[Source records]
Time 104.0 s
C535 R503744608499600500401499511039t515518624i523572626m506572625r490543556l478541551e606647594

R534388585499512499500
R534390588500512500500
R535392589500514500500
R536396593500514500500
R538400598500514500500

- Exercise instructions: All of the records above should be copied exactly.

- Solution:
Time 104.0 s
C535 R503744608499600500401499511039t515518624i523572626m506572625r490543556l478541551e606647594

R534388585499512499500
R534390588500512500500
R535392589500514500500
R536396593500514500500
R538400598500514500500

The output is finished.